Highlights & Insights¶
- The "Reverse Thinking" Inversion Philosophy: While predecessors attempted to fix the inversion path to match the reconstruction path, the authors treat the inversion path as the pivot and align the forward path to it. This shift in perspective leads to an elegant solution: simply caching and adding back residuals.
- Zero-NFE Precision Gain: Accurate step-level alignment is achieved purely through algebraic identity at the latent level (\(v_\theta(\mathbf{Z}_t + \Delta\mathbf{Z}_t) = v_\theta(\mathbf{Z}^{inv}_{t+1})\)). No extra neural forwards, no fixed-point iterations, and no high-order solvers are required.
- "Semantic Mask Router" via MLLM+SAM: Upgrading mask generation from a binary choice (SAM vs. rectangle) to multi-branch routing based on edit intent is a pattern that can be transferred to other training-free tasks like video or 3D editing.
- Reusable Trick: The paradigm of caching inversion-side intermediates to "compensate" the forward side can be generalized to any inversion task using Euler/RK discrete ODE solvers.

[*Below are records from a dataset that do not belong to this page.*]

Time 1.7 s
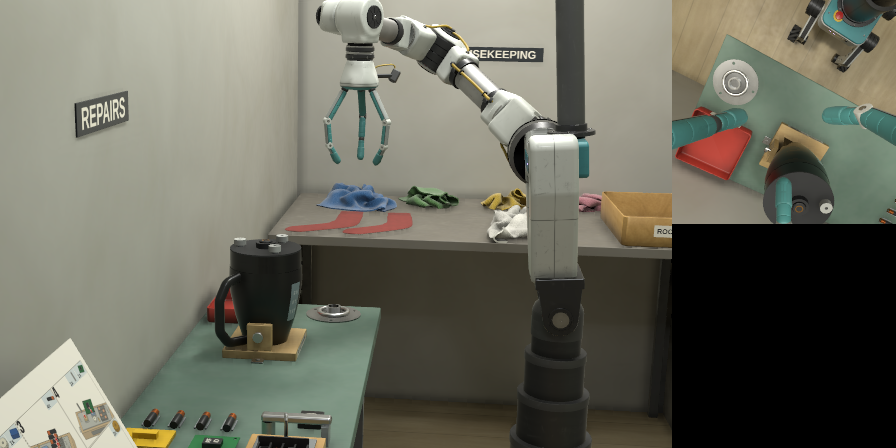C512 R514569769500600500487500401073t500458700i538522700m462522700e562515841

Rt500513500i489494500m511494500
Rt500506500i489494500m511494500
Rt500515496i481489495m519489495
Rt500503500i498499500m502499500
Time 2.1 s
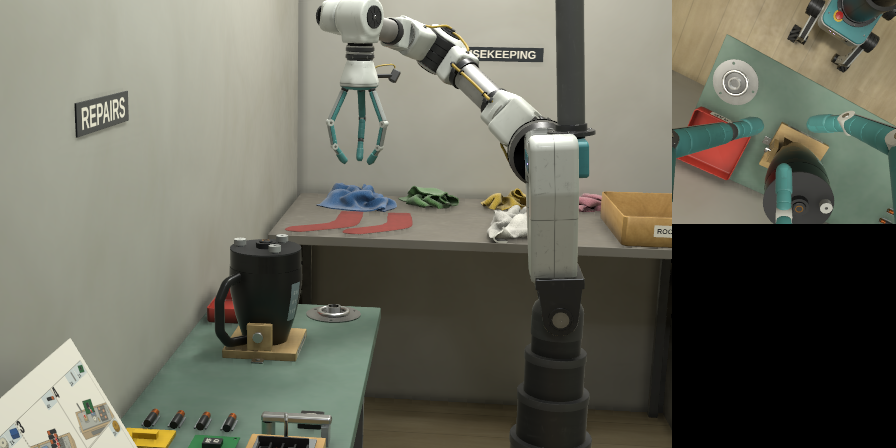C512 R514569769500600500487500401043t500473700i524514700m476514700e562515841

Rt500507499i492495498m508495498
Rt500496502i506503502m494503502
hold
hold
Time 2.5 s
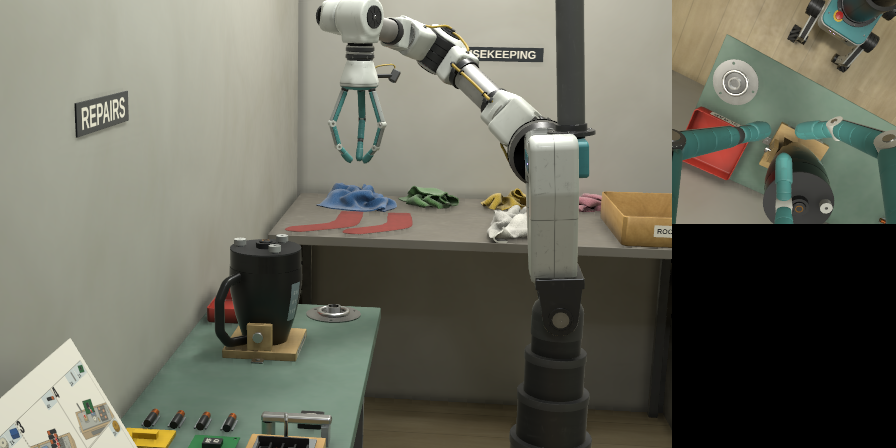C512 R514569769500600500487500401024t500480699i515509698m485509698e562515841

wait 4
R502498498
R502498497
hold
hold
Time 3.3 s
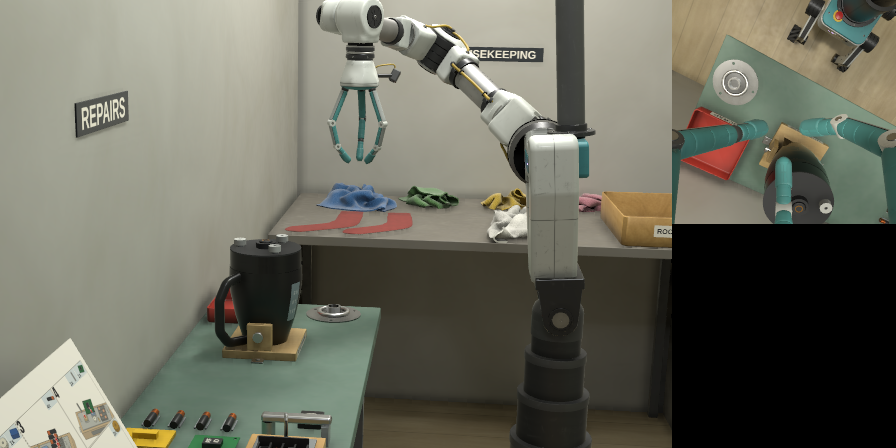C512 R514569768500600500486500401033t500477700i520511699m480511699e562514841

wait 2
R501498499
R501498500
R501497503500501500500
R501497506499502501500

Limitations & Future Work¶
- The editing quality ceiling is locked by the priors of the backbone T2I models; the method still struggles with edits requiring "content reorganization," such as size changes or complex contextual reasoning.
- Implicit Limitation: The accuracy of MLLM in identifying edit types and coordinates directly determines mask quality. The paper does not quantify the impact of MLLM misclassification.
- Implicit Limitation: Caching \(\{\Delta\mathbf{Z}_t\}\) (\(T\) latents) imposes memory pressure for long schedules or high-resolution FLUX models.
- Future Directions: (1) Combine Direct Alignment with higher-order solvers for even fewer steps; (2) Extend mask routing from discrete branches to learnable continuous generators; (3) Hybridize with inversion-free ideas (e.g., FlowEdit) for large-scale edits in early steps and DirectEdit for refinement.
Related Work & Insights¶
- vs Stepwise Correction (Direct Inversion, 2023): Both recognize the need for path alignment, but the former forces \(\mathbf{Z}_t = \mathbf{Z}^{inv}_t\) after reconstruction, leaving velocities inconsistent within each step. DirectEdit ensures velocity consistency before reconstruction, reaching MSE levels two orders of magnitude lower.
- vs FTEdit / DNAEdit: FTEdit uses fixed-point iteration; DNAEdit uses interpolated velocity estimation. Both reduce but do not eliminate step-level errors while doubling NFE to 120. DirectEdit achieves \(10^{-4}\) error at 60 NFE with superior rankings.
- vs FlowEdit (inversion-free): FlowEdit bypasses inversion via noise interpolation, which is simple but lacks fidelity (PSNR 21.96 on FLUX). DirectEdit proves that "perfecting inversion" remains a superior route for RF.
- vs RF-Inversion: RF-Inversion uses LQR control theory for auxiliary velocity fields, but DirectEdit's "residual caching" is simpler and achieves much higher PSNR (32.63 vs 20.86), showing that engineering simplicity with the right perspective often wins.
Rating¶
- Novelty: ⭐⭐⭐⭐⭐ The perspective shift of "aligning the forward path" and the zero-NFE residual trick are highly intuitive yet transformative.
- Experimental Thoroughness: ⭐⭐⭐⭐ Extensive PIE-Bench metrics across two backbones (FLUX/SD3.5) with specific step-level MSE validation, though memory data for high-res scenarios is missing.
- Writing Quality: ⭐⭐⭐⭐ Clear derivations and helpful algorithms; some proofs are relocated to the Appendix.
- Value: ⭐⭐⭐⭐⭐ Sets a new benchmark for efficiency (60 vs 120 NFE) and accuracy (2-order MSE reduction) in RF-based editing.